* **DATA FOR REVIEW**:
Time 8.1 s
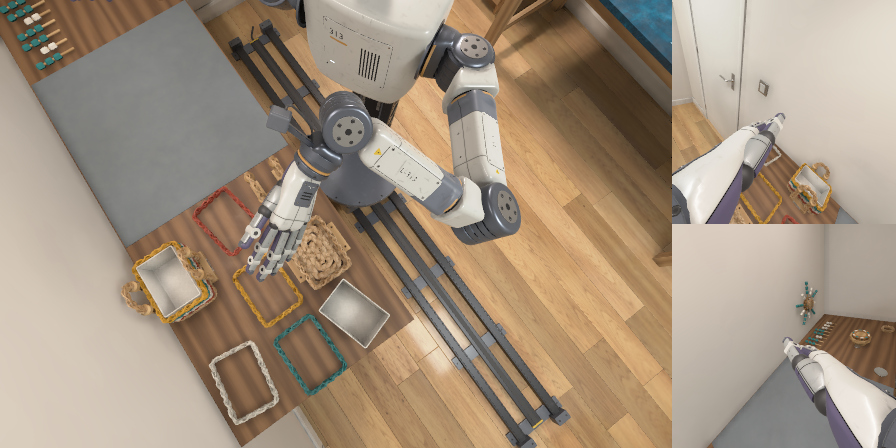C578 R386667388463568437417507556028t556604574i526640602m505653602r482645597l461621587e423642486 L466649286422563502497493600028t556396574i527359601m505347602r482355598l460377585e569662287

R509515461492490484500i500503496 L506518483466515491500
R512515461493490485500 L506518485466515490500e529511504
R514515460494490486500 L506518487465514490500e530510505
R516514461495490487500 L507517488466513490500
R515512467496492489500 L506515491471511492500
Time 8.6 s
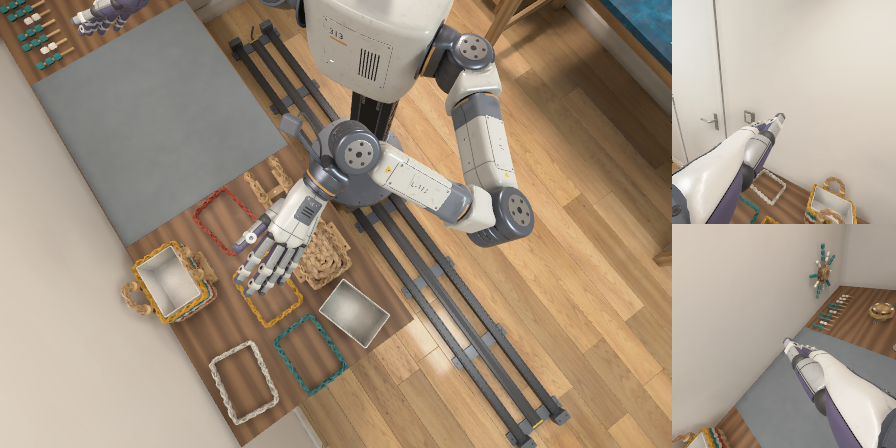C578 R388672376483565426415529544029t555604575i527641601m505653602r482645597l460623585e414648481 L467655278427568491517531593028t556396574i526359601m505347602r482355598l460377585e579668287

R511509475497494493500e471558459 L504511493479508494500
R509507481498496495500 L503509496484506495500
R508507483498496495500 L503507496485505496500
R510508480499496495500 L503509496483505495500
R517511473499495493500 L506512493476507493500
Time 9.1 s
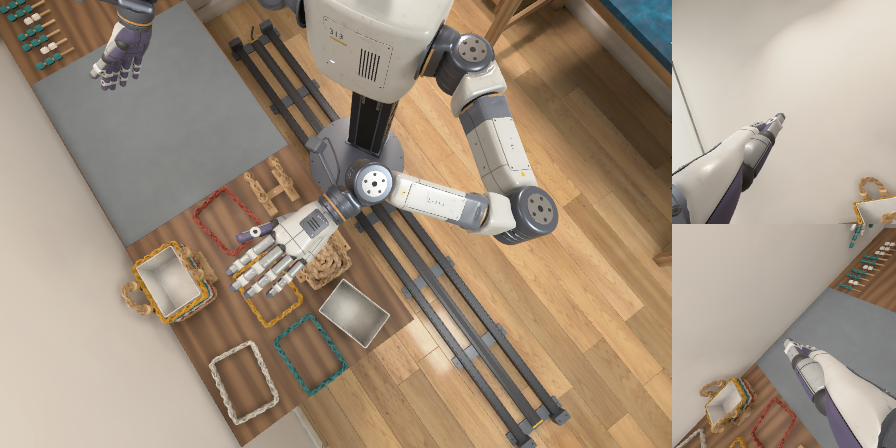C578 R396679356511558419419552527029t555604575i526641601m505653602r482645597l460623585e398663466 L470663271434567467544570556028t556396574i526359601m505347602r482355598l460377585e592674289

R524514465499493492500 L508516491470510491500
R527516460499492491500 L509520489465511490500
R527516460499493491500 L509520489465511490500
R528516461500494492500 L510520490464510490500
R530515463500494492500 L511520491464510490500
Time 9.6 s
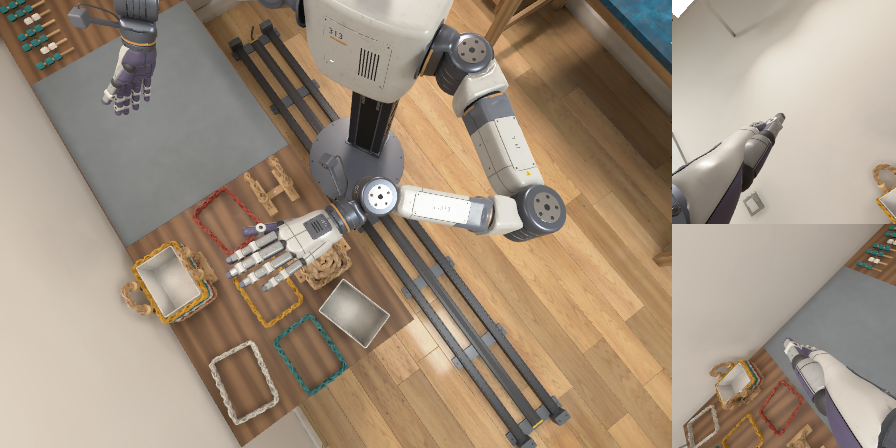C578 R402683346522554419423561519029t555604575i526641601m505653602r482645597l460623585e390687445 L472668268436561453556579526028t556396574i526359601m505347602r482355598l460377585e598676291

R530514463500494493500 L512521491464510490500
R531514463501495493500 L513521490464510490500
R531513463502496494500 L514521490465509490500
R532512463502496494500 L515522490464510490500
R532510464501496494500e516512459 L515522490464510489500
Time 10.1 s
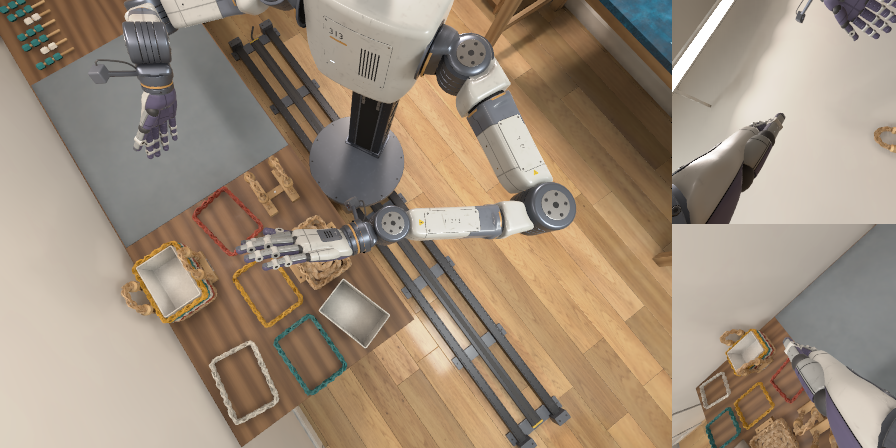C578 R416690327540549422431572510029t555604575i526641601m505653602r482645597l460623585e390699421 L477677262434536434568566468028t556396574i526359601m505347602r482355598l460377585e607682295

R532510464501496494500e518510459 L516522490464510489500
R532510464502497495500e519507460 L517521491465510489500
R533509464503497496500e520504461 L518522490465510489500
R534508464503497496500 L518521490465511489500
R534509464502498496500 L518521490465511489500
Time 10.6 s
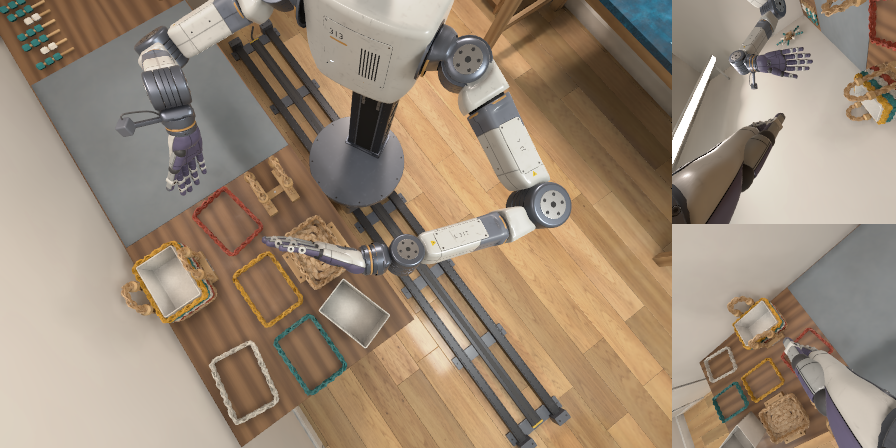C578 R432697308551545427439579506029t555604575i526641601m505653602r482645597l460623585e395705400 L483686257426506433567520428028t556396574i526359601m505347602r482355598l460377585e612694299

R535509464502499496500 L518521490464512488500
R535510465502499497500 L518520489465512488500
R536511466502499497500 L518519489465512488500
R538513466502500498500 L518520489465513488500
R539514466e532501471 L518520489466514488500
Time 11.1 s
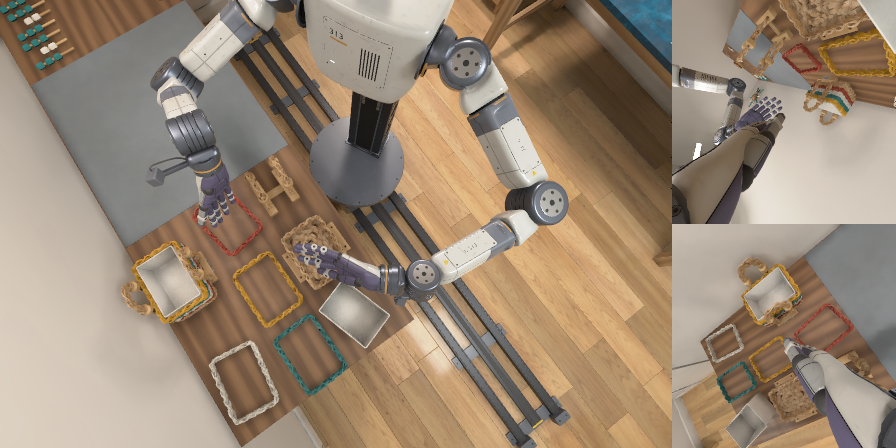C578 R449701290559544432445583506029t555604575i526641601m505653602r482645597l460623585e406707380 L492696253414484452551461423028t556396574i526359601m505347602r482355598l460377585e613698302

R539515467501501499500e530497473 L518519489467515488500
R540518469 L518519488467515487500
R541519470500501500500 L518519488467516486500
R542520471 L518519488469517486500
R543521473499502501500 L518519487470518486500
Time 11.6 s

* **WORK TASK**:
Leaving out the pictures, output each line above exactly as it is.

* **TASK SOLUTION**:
Time 8.1 s
C578 R386667388463568437417507556028t556604574i526640602m505653602r482645597l461621587e423642486 L466649286422563502497493600028t556396574i527359601m505347602r482355598l460377585e569662287

R509515461492490484500i500503496 L506518483466515491500
R512515461493490485500 L506518485466515490500e529511504
R514515460494490486500 L506518487465514490500e530510505
R516514461495490487500 L507517488466513490500
R515512467496492489500 L506515491471511492500
Time 8.6 s
C578 R388672376483565426415529544029t555604575i527641601m505653602r482645597l460623585e414648481 L467655278427568491517531593028t556396574i526359601m505347602r482355598l460377585e579668287

R511509475497494493500e471558459 L504511493479508494500
R509507481498496495500 L503509496484506495500
R508507483498496495500 L503507496485505496500
R510508480499496495500 L503509496483505495500
R517511473499495493500 L506512493476507493500
Time 9.1 s
C578 R396679356511558419419552527029t555604575i526641601m505653602r482645597l460623585e398663466 L470663271434567467544570556028t556396574i526359601m505347602r482355598l460377585e592674289

R524514465499493492500 L508516491470510491500
R527516460499492491500 L509520489465511490500
R527516460499493491500 L509520489465511490500
R528516461500494492500 L510520490464510490500
R530515463500494492500 L511520491464510490500
Time 9.6 s
C578 R402683346522554419423561519029t555604575i526641601m505653602r482645597l460623585e390687445 L472668268436561453556579526028t556396574i526359601m505347602r482355598l460377585e598676291

R530514463500494493500 L512521491464510490500
R531514463501495493500 L513521490464510490500
R531513463502496494500 L514521490465509490500
R532512463502496494500 L515522490464510490500
R532510464501496494500e516512459 L515522490464510489500
Time 10.1 s
C578 R416690327540549422431572510029t555604575i526641601m505653602r482645597l460623585e390699421 L477677262434536434568566468028t556396574i526359601m505347602r482355598l460377585e607682295

R532510464501496494500e518510459 L516522490464510489500
R532510464502497495500e519507460 L517521491465510489500
R533509464503497496500e520504461 L518522490465510489500
R534508464503497496500 L518521490465511489500
R534509464502498496500 L518521490465511489500
Time 10.6 s
C578 R432697308551545427439579506029t555604575i526641601m505653602r482645597l460623585e395705400 L483686257426506433567520428028t556396574i526359601m505347602r482355598l460377585e612694299

R535509464502499496500 L518521490464512488500
R535510465502499497500 L518520489465512488500
R536511466502499497500 L518519489465512488500
R538513466502500498500 L518520489465513488500
R539514466e532501471 L518520489466514488500
Time 11.1 s
C578 R449701290559544432445583506029t555604575i526641601m505653602r482645597l460623585e406707380 L492696253414484452551461423028t556396574i526359601m505347602r482355598l460377585e613698302

R539515467501501499500e530497473 L518519489467515488500
R540518469 L518519488467515487500
R541519470500501500500 L518519488467516486500
R542520471 L518519488469517486500
R543521473499502501500 L518519487470518486500
Time 11.6 s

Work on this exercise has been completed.